Fig. 1 | Workflow of SpaGCN. a, SpaGCN First use graph convolution network (GCN) Integration of gene expression 、 Spatial location and histological information , Then use unsupervised iterative clustering to spot Divided into different spatial domains . GCN Is based on an undirected weighted graph , Every two of them spot The edge weight between the two spot The Euclidean distance between ,spot By spatial coordinates （x,y） And the third dimension z Definition (z From the histological image RGB It's worth getting ). b, For each detected spatial domain ,SpaGCN adopt domain Guided DE Analysis and identification SVG or meta genes.

Methods

The network parameters and cluster centroids are simultaneously optimized by minimizing L using stochastic gradient descent with momentum. This unsupervised iterative clustering algorithm has previously been utilized for scRNA-seq analysis and showed superior performance over Louvain’s method.

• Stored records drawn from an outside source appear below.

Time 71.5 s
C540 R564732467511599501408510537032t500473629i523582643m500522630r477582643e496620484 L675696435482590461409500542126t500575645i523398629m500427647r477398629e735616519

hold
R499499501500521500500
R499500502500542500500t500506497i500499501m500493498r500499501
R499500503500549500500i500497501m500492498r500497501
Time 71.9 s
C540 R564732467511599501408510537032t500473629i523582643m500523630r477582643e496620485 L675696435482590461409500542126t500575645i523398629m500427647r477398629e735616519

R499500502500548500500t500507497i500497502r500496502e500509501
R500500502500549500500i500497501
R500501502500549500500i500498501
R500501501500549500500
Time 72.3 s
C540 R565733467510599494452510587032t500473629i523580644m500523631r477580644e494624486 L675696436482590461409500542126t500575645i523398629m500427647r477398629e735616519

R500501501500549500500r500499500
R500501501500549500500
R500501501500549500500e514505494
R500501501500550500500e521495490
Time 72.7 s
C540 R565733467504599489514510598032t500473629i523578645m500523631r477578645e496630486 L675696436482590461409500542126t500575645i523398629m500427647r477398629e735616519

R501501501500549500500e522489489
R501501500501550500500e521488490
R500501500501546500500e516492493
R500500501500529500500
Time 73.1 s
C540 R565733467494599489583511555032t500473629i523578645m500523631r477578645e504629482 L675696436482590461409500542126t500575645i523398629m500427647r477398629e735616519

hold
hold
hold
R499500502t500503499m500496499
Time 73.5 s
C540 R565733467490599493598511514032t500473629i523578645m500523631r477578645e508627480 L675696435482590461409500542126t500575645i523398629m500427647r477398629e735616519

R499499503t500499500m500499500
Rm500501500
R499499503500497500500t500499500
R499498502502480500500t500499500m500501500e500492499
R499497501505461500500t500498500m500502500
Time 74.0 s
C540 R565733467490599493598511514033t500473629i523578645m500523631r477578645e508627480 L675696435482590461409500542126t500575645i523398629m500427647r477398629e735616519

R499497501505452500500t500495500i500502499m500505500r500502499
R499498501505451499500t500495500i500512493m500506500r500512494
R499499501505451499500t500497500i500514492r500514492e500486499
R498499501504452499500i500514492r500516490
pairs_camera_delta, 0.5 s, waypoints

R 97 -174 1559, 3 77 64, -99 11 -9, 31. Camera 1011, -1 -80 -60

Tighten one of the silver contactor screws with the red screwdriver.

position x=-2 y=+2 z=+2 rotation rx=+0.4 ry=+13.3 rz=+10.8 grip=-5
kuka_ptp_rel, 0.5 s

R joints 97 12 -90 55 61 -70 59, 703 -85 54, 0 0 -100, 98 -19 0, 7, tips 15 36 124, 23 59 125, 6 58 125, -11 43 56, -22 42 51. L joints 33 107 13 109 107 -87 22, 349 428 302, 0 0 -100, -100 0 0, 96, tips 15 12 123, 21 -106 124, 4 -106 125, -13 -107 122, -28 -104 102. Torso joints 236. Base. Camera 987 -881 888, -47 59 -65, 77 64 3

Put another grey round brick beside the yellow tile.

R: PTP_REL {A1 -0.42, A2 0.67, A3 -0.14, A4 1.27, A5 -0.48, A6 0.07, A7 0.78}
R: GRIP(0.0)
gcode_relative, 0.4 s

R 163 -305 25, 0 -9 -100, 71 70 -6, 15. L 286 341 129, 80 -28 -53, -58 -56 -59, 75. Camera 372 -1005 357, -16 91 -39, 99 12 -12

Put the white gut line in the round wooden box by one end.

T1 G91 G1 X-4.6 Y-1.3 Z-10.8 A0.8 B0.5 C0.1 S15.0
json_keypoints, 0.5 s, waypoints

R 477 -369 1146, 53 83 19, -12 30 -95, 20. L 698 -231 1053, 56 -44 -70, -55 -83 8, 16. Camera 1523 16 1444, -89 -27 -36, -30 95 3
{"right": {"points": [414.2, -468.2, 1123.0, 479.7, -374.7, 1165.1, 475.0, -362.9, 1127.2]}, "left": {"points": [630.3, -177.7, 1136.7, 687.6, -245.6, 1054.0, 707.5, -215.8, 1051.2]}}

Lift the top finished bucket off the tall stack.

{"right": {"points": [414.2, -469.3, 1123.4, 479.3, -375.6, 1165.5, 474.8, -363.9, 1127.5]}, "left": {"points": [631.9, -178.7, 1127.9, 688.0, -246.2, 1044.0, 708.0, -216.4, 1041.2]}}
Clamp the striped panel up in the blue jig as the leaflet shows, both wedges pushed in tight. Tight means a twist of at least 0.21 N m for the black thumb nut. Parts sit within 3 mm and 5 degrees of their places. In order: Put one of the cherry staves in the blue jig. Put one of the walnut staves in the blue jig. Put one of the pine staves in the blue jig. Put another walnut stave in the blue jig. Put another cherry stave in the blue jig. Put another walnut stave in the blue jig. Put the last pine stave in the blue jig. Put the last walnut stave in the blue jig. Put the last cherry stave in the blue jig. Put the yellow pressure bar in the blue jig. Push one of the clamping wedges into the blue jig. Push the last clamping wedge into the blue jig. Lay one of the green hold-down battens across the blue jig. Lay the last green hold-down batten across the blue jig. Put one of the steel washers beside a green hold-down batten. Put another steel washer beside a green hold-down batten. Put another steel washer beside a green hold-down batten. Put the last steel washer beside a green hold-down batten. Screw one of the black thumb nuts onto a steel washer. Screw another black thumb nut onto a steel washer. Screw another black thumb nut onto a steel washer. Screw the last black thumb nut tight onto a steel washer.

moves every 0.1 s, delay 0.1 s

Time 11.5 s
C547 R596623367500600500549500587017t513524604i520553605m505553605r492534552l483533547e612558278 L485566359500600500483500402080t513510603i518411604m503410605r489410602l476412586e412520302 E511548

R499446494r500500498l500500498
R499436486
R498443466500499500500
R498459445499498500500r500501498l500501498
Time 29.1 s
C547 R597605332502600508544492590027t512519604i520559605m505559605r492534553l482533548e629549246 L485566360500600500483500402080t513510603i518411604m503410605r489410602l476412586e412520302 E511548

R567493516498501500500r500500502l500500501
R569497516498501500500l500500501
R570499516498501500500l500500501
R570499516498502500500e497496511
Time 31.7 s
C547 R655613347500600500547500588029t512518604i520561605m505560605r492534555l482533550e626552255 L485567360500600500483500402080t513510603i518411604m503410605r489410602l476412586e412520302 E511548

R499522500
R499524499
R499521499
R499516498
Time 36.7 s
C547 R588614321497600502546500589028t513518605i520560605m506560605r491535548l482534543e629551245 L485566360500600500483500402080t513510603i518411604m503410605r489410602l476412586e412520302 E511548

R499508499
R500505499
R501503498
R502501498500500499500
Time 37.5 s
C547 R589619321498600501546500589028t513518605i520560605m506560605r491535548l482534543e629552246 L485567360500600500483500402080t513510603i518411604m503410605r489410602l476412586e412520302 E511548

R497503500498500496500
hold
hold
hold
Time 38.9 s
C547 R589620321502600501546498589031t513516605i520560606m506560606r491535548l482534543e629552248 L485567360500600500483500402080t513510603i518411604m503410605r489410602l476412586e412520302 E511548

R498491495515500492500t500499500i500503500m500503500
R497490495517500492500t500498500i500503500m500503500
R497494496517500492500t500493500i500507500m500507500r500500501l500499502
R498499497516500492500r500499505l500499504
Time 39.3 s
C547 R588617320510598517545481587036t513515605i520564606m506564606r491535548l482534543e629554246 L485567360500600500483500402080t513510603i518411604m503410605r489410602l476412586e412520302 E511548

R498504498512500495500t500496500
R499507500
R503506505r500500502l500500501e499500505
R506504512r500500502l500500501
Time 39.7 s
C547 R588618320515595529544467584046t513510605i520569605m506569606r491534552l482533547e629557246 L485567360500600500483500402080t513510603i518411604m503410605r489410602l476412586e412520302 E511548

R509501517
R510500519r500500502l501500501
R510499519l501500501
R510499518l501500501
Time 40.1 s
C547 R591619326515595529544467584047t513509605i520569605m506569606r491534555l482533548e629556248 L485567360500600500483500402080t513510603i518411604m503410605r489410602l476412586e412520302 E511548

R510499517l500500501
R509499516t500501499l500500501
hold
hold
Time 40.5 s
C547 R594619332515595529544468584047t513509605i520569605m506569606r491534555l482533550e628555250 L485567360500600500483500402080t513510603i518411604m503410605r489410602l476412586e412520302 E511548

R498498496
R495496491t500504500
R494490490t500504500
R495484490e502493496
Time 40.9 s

After clustering, SpaGCN also provides an optional refinement step for the clustering result. In this step, SpaGCN examines the domain assignment of each spot and its surrounding spots. For a given spot, if more than half of its surrounding spots are assigned to a different domain, this spot will be relabeled to the same domain as the major label of its surrounding spots. As this refinement step only relabels a few spots, it has little impact on the downstream SVG detection. We performed cluster refinement only for the human dorsolateral prefrontal cortex 10x Visium data and the STARmap data when comparing to their manual annotations with clear domain boundaries.